Staffing and Litigation
Witnesses indicated that if Congress responded to Loper Bright with deeper policy analysis, it would need to employ more staff at the committee level or otherwise in order to draft detailed legislation.“If the court is going to insist that Congress makes policy at ever more granular levels, then Congress will need to build an institutional infrastructure mirroring that which currently exists at the agencies,” Georgetown University Law Professor Josh Chafetz told the committee.
“This means large increases in the number of staffers and diversifying the experience of staffers, including hiring many with graduate degrees in the social and physical sciences, and many more with security clearances.”
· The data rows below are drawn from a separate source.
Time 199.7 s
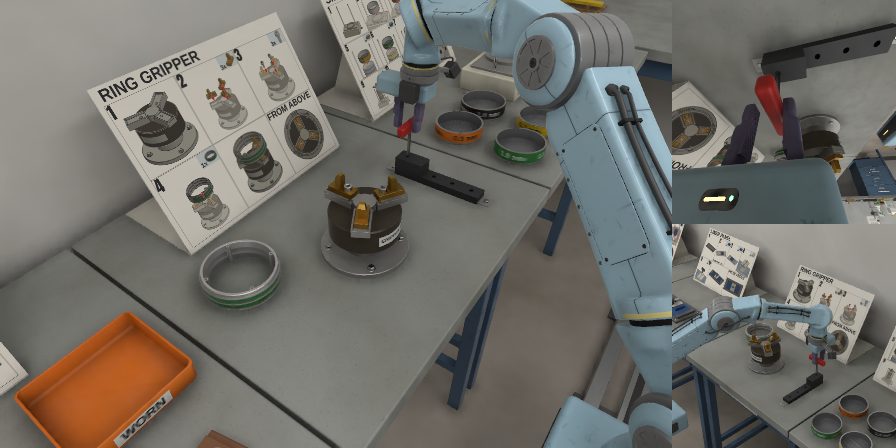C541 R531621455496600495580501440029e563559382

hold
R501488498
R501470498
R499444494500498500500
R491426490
He added that “creating a corps of folks who have legal skills, policy chops—but also statistical analysis skills—who can look at the executive branch ... from snout to tail and ensure that what they’re doing is within the law.”
Justice Roberts wrote that the court’s decision in Loper Bright didn’t “call into question” regulations that had been upheld with the Chevron doctrine.
“The holdings of those cases that specific agency actions are lawful ... are still subject to statutory stare decisis despite our change in interpretive methodology,” he wrote for the majority. He added that “[m]ere reliance on Chevron” was not enough to justify overruling a precedent.
Justice Roberts’s opinion, however, didn’t completely foreclose the possibility that prior regulations could be challenged in court or removed by Congress.
Oversight
In the wake of Loper Bright, congressional Republicans moved for a mass review of prior regulations in light of the court’s removal of Chevron deference.Sen. Tom Cotton (R-Ark.), for example, introduced the Bureaucratic Overreach Review Act on July 9. This act would require the Government Accountability Office to identify cases where federal courts have chosen agency deference by relying on Chevron and require agencies to review court decisions in which they were afforded deference.
Among the proposed changes at the July 23 hearing was language clarifying how much deference Congress intended to give agencies in interpreting statutes.
“Congress can write deference into individual bills empowering agencies, or it could even draft the standalone bill re-instituting Chevron deference,” Mr. Chafetz told the committee. “Because Loper Bright claims to be an interpretation of the Administrative Procedure Act ... it can be reversed by statute.”
New Laws
Both Mr. Ray and Wayne Cruz, a senior fellow at the Competitive Enterprise Institute, suggested placing proactive restrictions on agencies’ regulatory authority.“I don’t see a way for Congress to reestablish control, so long as it is in a fundamentally responsive posture to the agencies and the executive branch generally,” Mr. Ray said.
“So the key to my way of thinking is for Congress to again become the first mover it was intended to be under the Constitution.”
He called on Congress to pass the Regulations from the Executive in Need of Scrutiny or REINS Act, which requires congressional approval of “major” rules.
Republicans’ efforts came against the backdrop of Democrats pursuing court reform while attempting to counter decisions from the predominantly conservative Supreme Court.
Democrats have already pushed an attempt to codify the landmark decision in Roe v. Wade. On the administrative law front, House Judiciary Ranking Member Jerrold Nadler (D-N.Y.) introduced a law on July 11 designed to reverse the effects of the decision in Corner Post.